3. The material pushing device of claim 1, wherein,

the first telescopic assembly further comprises a first stop block and a second stop block, the first stop block and the second stop block are connected with the base plate and are respectively arranged on two sides of the first sliding part, when the first sliding part slides to a first limit position, the first sliding part is contacted with the first stop block, and when the first sliding part slides to a second limit position, the first sliding part is contacted with the second stop block;

the second telescopic assembly further comprises a third stop block and a fourth stop block, the third stop block and the fourth stop block are connected with the mounting plate and are respectively arranged on two sides of the second sliding part, when the second sliding part slides to a third limit position, the second sliding part is in contact with the third stop block, and when the second sliding part slides to a fourth limit position, the second sliding part is in contact with the fourth stop block.

4. The material pushing device of claim 1, wherein,

the first fixing component is a first sliding block, and the first sliding block is provided with a first sliding groove;

the first sliding part is a first sliding rail which is embedded in the first sliding groove;

the second fixing part is a second sliding rail;

the second sliding part is a second sliding block, the second sliding block is provided with a second sliding groove, and the second sliding rail is embedded in the second sliding groove.

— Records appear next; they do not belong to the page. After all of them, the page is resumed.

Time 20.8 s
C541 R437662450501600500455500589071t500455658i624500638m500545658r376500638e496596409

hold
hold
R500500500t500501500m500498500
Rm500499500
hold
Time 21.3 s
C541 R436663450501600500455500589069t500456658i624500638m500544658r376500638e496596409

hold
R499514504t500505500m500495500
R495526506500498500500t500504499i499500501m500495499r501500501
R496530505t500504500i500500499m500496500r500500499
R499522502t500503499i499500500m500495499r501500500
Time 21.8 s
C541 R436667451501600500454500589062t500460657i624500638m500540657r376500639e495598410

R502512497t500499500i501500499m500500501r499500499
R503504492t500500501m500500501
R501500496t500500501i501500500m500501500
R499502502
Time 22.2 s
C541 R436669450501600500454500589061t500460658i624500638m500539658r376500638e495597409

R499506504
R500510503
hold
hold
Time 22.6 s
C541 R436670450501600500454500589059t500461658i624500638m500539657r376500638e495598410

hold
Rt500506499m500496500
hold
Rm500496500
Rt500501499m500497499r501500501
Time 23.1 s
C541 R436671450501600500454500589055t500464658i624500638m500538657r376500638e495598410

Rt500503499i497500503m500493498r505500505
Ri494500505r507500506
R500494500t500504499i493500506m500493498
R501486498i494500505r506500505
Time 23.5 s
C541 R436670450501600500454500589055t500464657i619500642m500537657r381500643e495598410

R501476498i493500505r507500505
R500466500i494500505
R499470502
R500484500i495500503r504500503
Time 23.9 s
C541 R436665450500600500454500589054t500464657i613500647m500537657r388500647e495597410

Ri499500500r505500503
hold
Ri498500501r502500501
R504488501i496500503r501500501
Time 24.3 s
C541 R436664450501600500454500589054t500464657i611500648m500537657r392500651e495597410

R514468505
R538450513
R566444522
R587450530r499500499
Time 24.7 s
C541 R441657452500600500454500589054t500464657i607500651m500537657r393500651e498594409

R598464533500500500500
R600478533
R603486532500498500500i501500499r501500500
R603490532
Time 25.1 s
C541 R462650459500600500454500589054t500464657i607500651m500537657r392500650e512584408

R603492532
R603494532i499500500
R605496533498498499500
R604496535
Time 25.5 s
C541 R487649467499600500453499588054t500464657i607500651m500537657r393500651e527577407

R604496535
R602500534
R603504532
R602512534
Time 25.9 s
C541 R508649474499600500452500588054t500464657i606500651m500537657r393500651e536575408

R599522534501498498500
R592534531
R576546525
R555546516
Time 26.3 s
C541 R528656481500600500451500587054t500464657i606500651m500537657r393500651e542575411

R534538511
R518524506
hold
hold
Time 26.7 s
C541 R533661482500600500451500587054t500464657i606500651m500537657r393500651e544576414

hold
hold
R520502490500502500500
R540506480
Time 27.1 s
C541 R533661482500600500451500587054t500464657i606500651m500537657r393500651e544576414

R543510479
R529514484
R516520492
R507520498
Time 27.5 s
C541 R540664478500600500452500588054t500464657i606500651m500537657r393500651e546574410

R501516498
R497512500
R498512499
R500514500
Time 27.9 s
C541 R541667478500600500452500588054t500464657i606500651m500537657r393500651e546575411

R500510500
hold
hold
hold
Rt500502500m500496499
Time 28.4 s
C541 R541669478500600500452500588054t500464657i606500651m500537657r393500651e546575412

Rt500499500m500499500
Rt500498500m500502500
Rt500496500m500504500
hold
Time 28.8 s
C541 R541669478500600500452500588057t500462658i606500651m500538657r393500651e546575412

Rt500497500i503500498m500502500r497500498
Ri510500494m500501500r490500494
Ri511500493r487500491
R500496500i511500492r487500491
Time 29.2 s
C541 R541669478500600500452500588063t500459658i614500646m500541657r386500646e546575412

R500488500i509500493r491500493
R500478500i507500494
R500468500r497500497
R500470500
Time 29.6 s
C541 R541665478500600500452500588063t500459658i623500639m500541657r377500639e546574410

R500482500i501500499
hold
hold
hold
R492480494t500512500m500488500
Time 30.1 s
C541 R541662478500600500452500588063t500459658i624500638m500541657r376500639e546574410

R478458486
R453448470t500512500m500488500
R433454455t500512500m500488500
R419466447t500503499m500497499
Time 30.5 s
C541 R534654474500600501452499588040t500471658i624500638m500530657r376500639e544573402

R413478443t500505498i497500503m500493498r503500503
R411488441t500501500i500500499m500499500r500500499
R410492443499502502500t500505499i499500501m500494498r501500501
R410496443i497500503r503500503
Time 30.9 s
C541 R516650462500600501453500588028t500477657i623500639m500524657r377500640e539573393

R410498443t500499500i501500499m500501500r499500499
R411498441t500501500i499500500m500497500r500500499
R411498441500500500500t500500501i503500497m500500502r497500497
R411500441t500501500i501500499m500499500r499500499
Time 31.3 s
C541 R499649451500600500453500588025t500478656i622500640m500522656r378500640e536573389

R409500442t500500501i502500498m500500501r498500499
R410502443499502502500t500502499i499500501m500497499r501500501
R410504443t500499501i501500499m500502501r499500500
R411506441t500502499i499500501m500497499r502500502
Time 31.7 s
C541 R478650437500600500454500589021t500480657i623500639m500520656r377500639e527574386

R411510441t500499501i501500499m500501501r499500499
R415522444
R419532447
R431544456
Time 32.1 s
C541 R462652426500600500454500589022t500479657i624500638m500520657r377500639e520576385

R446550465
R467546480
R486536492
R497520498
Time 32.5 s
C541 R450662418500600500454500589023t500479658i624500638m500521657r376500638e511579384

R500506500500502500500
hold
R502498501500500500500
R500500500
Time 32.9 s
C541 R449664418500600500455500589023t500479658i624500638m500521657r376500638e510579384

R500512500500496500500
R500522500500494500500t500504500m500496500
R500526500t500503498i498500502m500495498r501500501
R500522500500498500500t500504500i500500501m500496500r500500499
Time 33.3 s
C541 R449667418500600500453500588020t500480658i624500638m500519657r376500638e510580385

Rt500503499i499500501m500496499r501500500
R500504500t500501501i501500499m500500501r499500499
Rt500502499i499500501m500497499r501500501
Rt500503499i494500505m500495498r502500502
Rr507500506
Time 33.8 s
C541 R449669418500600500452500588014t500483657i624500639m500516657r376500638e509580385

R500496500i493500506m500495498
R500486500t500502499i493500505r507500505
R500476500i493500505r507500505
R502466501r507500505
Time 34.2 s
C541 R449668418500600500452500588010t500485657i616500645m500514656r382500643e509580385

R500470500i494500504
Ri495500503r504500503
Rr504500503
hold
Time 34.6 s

5. The material pushing device of claim 4 wherein the drive assembly further comprises:

the third sliding block is provided with a third sliding groove, and the second sliding rail is embedded in the third sliding groove;

the nut seat is connected with the third sliding block, and the nut is embedded in the nut seat.

6. The material pushing device of any of claims 1-5 wherein the side pushing assembly further comprises:

one end of the connecting rod is connected with the first arm, and the other end of the connecting rod is connected with the second telescopic component;

the pushing plate is provided with a fourth sliding groove, and one end of the pushing plate is connected with the other end of the second arm;

the other end of the first arm is embedded in the fourth sliding groove.

7. The material pushing device according to any one of claims 1 to 5, further comprising:

and the connecting part is connected with the side pushing assembly.

8. A material loading apparatus comprising a material pushing device according to any one of claims 1 to 7.